Человек, сидевший за рулем, обернулся; лицо его было сильным, открытым; совсем молод; на лбу был заметен шрам, видимо, осколок.
— Мистер Бользен, а как вы думаете, история простит нам то, что вся Восточная Европа отошла к русским?
Джонсон улыбнулся.
— Харви, не трогай вопросы теории, еще не время. Мистер Бользен, скажите, пожалуйста, когда вы в последний раз видели мистера Вальтера Шелленберга и Клауса Барбье?
— Кого? — Штирлиц задал этот вопрос для того, чтобы выгадать время; сейчас они начнут перекрестный допрос, понял он; каждый мой ответ должен быть с
— Шелленберга, — повторил Джонсон.
— В апреле сорок пятого.
— А Клауса Барбье? Он работал у Мюллера, потом был откомандирован во Францию, возглавлял службу гестапо в Лионе.
— Кажется, я видел его пару раз, не больше, — ответил Штирлиц. — Я же был в политической разведке, совершенно другое ведомство.
— Но вы согласны с тем, что Барбье — зверь и костолом? — не оборачиваясь, сказал тот, со шрамом, что сидел за рулем.
— Вы завладели архивами гестапо? — спросил Штирлиц. — Вам и карты в руки, кого считать костоломом и зверем, а кого солдатом, выполнявшим свой долг.
Они выехали из города; дорога шла на Алькобендас, Сан-Себастьян-де-лос-Рейес, а дальше Кабанильяс-де-ла-Сиерра, горы, малообжитой район, там нет ресторанчиков, где жарят этих самых молочных кочинильяс; чудо что за еда, пальчики оближешь; только, видимо, не будет никаких кочинильяс; у этих людей другие задачи.
— В каком году вы встречали Барбье последний раз? — повторил свой вопрос Джонсон.
— Думаю, году в сорок третьем.
— Где?
— Видимо, на Принц-Альбрехтштрассе, в главном управлении имперской безопасности.
— Ему кто-либо покровительствовал в том здании?
— Не знаю. Вряд ли.
— Почему «вряд ли»? — по-прежнему, не оборачиваясь, спросил тот, кто вел «шевроле».
— Так мне кажется.
— Это не ответ, — заметил Джонсон. — Мне сдается, вы относитесь к породе логиков, слово «кажется» к ним не подходит.
— Я — чувственный логик, — ответил Штирлиц. — Я, например, чувствую, что моя идея с кочинильяс пришлась вам не по вкусу. Мне так, во всяком случае, кажется. Чувство я перепроверяю логикой: дальше, вплоть до Сиерры, нет ни одной харчевни, где бы давали кочинильяс, но до Сиерры мы вряд ли поедем, потому что у вас всего четверть бака бензина.
— В багажнике три канистры, — откликнулся тот, что вел машину. — Слава богу, здесь продают бензин, не нормируя, как в вашей паршивой Германии.
— Зря вы эдак-то о государстве, с которым вам придется налаживать отношения.
— Как сказать, — откликнулся Джонсон. — Все зависит не от нас, а от того, как вы, немцы, станете себя вести.
Штирлиц усмехнулся:
— «Ведут» себя дети в начальных классах школы. К народу такое слово не приложимо.

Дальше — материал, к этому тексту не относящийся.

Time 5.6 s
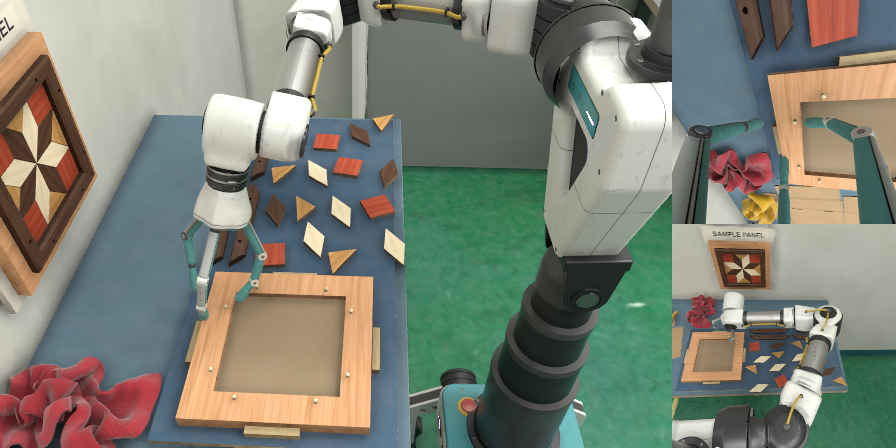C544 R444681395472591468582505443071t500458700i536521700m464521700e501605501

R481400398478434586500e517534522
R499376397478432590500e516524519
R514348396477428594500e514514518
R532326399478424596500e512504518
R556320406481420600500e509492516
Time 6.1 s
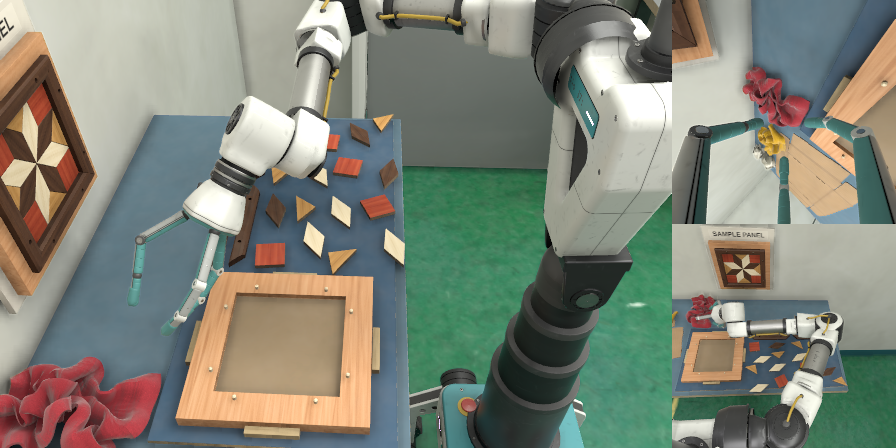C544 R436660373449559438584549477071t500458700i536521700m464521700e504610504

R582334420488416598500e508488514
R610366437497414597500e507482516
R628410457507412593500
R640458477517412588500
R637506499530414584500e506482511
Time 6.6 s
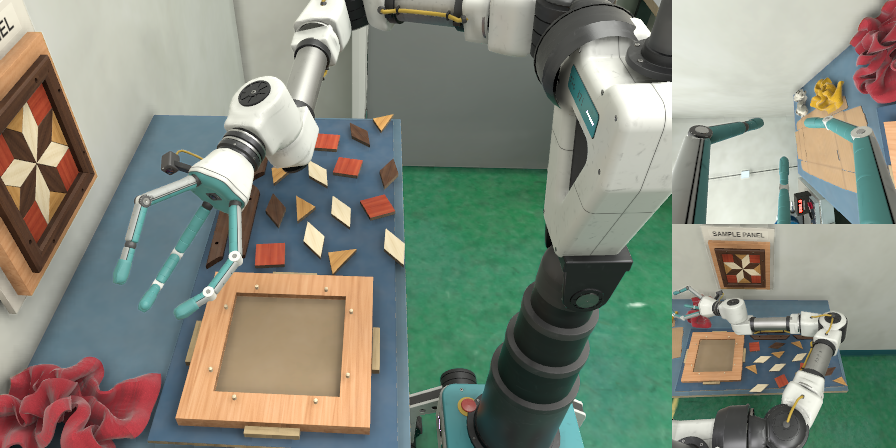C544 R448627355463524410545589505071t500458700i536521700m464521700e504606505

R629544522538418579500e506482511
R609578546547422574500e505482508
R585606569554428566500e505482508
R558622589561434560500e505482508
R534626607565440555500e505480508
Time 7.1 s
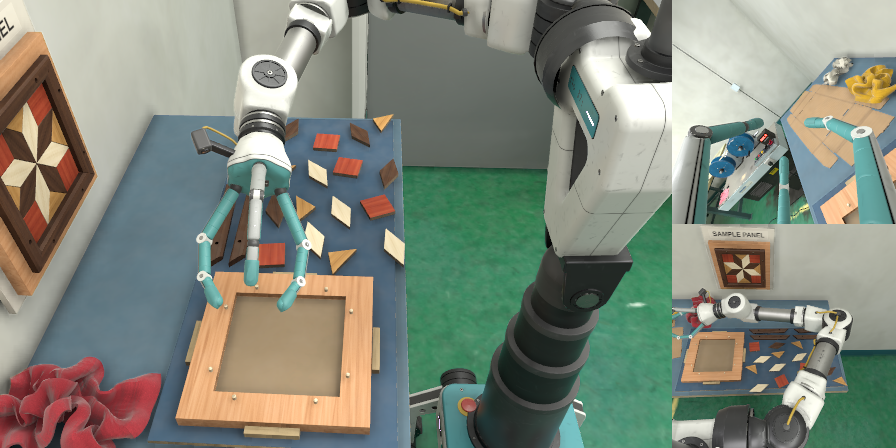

— К побежденным — приложимо, — сказал Джонсон. — К побежденным приложимо все. Сейчас мы высадим вас, и когда вас подберет голубой «форд» — это случится минуты через четыре, — пожалуйста, помните, что к побежденным приложимо все. Это в ваших же интересах, мистер Бользен.
Машина резко свернула на щебенчатый проселок, отъехала метров сто и остановилась. Джонсон вышел, достал из кармана пачку сигарет, закурил, пыхнул белым дымом и, вздохнув отчего-то, предложил:
— Вылезайте, Бользен.
— Спасибо, Джонсон.
Он вылез медленно, чувствуя боль в пояснице; потянулся, захрустело; страха не было; досада; словно он был виноват в случившемся; а что, собственно, случилось, спросил себя Штирлиц; если бы они хотели убрать меня, вполне могли сделать это в машине; но зачем тогда все эти фокусы с вызовом сюда? Боятся Пуэрта-дель-Соль9? А что? Могут.
Джонсон прыгающе упал на заднее сиденье, крутой парень со шрамом взял с места так резко, что «шевроле» даже присел на задок, и, скрипуче развернувшись, понесся на шоссе.
...Прошло десять минут; странное дело, подумал Штирлиц, автобус здесь ходит раз в день по обещанью; в конце концов кто-нибудь подбросит до города; но зачем все это? Смысл?